Pracownicy JST też mają szanse na szczepienia w pracy
By móc ją zorganizować, pracodawca musi zebrać co najmniej 300 chętnych. W samorządach, zwłaszcza małych, może być to trudne do wykonania. Rozwiązaniem tego problemu jest współpraca między urzędami zagwarantowana np. umową cywilnoprawną
Z przedstawionych przez rząd wytycznych wynika, że szczepienia w zakładach pracy mogą organizować zarówno pojedynczy pracodawcy, jak i ich grupy (np. z jednego budynku lub strefy przemysłowej, grupy kapitałowej, podwykonawcy głównego zgłaszającego podmiotu itp.). Przy czym podstawowym wymogiem jest wykazanie, że mają odpowiednią liczbę chętnych osób, które do szczepień przystąpią. Musi być ich co najmniej 300.

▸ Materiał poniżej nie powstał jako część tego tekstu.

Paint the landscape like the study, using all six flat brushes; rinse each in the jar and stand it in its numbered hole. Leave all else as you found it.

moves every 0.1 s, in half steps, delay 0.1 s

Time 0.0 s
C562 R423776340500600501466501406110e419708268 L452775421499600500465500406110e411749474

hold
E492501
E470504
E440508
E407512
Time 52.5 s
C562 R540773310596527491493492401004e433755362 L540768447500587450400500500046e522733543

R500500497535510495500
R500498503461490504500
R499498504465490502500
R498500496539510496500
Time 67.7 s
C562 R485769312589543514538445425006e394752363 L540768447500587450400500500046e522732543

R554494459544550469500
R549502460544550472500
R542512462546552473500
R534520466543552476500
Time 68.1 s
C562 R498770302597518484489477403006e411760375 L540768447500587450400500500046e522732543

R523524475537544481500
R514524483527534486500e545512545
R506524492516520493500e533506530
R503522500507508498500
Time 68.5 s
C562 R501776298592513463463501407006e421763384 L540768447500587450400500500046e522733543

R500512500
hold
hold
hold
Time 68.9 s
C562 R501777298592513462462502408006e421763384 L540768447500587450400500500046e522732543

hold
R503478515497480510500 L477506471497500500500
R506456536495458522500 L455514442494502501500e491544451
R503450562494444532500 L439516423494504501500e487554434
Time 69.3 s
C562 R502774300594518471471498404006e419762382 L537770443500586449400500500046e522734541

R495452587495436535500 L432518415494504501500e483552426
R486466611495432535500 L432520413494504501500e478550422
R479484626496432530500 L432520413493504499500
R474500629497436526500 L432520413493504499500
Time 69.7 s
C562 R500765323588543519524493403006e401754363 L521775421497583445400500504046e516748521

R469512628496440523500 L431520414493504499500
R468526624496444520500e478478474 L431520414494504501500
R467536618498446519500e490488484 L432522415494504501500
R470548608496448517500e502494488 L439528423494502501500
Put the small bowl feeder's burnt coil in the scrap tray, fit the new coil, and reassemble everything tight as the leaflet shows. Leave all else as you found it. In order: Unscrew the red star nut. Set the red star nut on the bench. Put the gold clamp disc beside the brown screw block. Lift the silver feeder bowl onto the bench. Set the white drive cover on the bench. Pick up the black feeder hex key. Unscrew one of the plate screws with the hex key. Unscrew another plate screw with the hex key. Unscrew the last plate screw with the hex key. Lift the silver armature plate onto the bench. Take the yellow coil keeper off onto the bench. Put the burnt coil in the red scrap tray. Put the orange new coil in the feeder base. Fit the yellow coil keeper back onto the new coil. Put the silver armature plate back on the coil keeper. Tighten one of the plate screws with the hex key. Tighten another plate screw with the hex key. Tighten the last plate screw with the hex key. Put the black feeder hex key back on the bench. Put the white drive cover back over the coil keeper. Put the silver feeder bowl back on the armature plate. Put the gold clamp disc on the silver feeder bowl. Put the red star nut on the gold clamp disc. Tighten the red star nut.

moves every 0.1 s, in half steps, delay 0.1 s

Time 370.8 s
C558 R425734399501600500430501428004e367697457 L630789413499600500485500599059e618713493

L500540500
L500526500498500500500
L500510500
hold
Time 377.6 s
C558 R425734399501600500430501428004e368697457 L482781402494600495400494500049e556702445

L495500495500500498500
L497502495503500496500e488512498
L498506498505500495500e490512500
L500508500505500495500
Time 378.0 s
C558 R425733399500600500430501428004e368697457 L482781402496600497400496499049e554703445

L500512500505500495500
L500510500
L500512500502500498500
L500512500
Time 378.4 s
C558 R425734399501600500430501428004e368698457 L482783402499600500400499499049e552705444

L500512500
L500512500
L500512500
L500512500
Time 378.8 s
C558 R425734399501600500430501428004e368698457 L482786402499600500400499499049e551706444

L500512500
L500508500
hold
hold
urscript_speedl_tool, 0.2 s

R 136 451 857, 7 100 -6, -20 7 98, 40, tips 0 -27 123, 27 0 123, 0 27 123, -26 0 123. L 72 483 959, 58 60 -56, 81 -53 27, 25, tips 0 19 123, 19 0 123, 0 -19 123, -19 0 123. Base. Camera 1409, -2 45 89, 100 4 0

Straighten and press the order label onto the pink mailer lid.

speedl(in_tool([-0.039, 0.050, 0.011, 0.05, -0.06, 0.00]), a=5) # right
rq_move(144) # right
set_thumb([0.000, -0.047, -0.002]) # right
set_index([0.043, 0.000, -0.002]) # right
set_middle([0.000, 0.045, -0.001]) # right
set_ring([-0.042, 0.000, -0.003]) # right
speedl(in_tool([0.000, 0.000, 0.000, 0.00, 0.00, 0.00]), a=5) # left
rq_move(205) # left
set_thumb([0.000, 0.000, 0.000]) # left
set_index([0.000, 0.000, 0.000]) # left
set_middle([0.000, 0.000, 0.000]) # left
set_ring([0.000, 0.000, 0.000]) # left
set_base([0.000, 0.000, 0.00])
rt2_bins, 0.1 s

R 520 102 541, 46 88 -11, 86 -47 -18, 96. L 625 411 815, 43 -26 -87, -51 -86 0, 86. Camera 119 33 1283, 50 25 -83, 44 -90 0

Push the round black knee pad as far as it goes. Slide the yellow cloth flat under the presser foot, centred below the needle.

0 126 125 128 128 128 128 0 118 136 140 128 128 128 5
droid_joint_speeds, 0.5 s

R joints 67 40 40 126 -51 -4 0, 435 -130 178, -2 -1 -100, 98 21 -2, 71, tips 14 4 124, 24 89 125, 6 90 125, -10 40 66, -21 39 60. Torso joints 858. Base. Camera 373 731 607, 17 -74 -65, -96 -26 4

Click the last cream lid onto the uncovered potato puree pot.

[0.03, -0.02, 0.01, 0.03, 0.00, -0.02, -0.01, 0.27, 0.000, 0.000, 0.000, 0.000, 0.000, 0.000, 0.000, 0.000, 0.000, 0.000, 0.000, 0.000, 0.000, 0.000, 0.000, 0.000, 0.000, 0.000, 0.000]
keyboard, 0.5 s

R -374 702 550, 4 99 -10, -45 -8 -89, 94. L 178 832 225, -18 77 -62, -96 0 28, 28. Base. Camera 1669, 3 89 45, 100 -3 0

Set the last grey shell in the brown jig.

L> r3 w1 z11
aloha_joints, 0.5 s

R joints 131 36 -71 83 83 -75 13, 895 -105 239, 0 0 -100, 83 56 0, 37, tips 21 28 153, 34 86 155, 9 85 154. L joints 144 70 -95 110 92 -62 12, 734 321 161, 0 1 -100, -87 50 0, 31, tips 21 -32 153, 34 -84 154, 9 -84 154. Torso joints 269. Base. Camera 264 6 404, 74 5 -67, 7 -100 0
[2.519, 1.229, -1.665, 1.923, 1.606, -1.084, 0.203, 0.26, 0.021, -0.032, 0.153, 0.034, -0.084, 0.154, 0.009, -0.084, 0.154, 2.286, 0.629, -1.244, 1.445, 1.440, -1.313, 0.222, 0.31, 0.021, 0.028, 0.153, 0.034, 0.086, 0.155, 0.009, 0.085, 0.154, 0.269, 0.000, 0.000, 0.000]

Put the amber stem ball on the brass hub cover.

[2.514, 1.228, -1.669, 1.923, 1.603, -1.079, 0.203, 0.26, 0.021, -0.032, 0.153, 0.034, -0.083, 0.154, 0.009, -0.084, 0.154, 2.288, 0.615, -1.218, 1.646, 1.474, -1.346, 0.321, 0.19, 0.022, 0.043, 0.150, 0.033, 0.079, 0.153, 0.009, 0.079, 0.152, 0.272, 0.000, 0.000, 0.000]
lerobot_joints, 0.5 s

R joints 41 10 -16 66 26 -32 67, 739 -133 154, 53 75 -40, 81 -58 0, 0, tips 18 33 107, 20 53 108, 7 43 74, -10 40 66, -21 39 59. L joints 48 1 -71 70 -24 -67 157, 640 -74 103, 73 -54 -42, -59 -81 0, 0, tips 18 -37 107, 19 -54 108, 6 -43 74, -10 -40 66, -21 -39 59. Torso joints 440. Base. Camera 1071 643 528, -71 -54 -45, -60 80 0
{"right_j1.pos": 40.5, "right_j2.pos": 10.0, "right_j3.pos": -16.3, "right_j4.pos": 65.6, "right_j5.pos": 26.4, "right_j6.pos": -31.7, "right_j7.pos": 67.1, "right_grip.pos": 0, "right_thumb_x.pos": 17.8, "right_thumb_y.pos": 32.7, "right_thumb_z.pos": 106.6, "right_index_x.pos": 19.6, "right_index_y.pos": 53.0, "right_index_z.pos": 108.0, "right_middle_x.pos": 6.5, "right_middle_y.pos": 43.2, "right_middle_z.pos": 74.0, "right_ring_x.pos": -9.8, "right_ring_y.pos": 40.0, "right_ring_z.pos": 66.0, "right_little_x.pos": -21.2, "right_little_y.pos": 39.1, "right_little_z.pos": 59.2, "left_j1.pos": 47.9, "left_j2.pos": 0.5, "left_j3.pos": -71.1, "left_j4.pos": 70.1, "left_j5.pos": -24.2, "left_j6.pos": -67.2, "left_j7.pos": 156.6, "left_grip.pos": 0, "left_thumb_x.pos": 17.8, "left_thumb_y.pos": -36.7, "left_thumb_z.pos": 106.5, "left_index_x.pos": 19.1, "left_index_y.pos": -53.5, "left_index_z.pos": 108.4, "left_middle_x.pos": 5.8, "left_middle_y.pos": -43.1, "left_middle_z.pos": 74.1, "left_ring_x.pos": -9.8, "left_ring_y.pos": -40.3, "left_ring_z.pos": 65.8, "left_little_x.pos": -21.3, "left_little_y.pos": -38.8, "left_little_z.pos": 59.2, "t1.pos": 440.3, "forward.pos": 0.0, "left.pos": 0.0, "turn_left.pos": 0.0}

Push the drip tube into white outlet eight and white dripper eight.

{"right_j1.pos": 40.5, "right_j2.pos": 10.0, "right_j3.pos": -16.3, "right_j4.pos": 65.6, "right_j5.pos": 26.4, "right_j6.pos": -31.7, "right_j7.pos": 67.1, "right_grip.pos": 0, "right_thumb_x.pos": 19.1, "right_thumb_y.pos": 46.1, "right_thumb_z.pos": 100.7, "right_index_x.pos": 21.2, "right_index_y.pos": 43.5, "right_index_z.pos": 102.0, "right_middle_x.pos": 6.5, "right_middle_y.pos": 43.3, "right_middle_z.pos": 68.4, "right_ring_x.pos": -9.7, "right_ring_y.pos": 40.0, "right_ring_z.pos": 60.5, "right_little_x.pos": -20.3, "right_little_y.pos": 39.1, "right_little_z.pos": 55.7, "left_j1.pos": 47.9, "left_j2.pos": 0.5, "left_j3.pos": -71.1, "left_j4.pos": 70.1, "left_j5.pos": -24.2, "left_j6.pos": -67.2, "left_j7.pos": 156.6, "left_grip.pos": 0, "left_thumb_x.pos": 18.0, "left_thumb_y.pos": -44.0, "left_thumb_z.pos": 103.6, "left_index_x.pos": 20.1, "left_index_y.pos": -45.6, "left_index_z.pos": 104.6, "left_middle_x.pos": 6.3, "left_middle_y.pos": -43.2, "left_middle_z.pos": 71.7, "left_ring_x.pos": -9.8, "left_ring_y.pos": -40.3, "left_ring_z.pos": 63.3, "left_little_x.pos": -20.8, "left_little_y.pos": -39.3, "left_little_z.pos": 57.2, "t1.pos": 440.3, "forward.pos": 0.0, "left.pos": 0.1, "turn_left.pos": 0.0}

Jak się jednak dowiadujemy, samorządy choć są zainteresowane organizowaniem dla swoich pracowników szczepień, to mają obawy, czy uda im się obejść odgórne ograniczenia. - W całym naszym urzędzie miasta pracuje mniej więcej połowa liczby osób, której wymaga rząd. I zapewne nie jesteśmy jedynym urzędem w kraju, w którym szczepienia mogą okazać się niemożliwe, nawet jeśli swój akces do nich zgłosi 100 proc. pracowników - mówi Paulina Rybczyńska, rzeczniczka prezydenta Ciechanowa. Dodaje, że miasto przeprowadza analizę zapotrzebowania na szczepienia łącznie dla chętnych pracowników magistratu oraz jednostek podległych miastu, w tym spółek miejskich. - Jeśli liczba chętnych osób będzie przekraczała 300, bezzwłocznie podejmiemy stosowne kroki. Wiemy, jak sprawnie zorganizować punkt szczepień - zapewnia.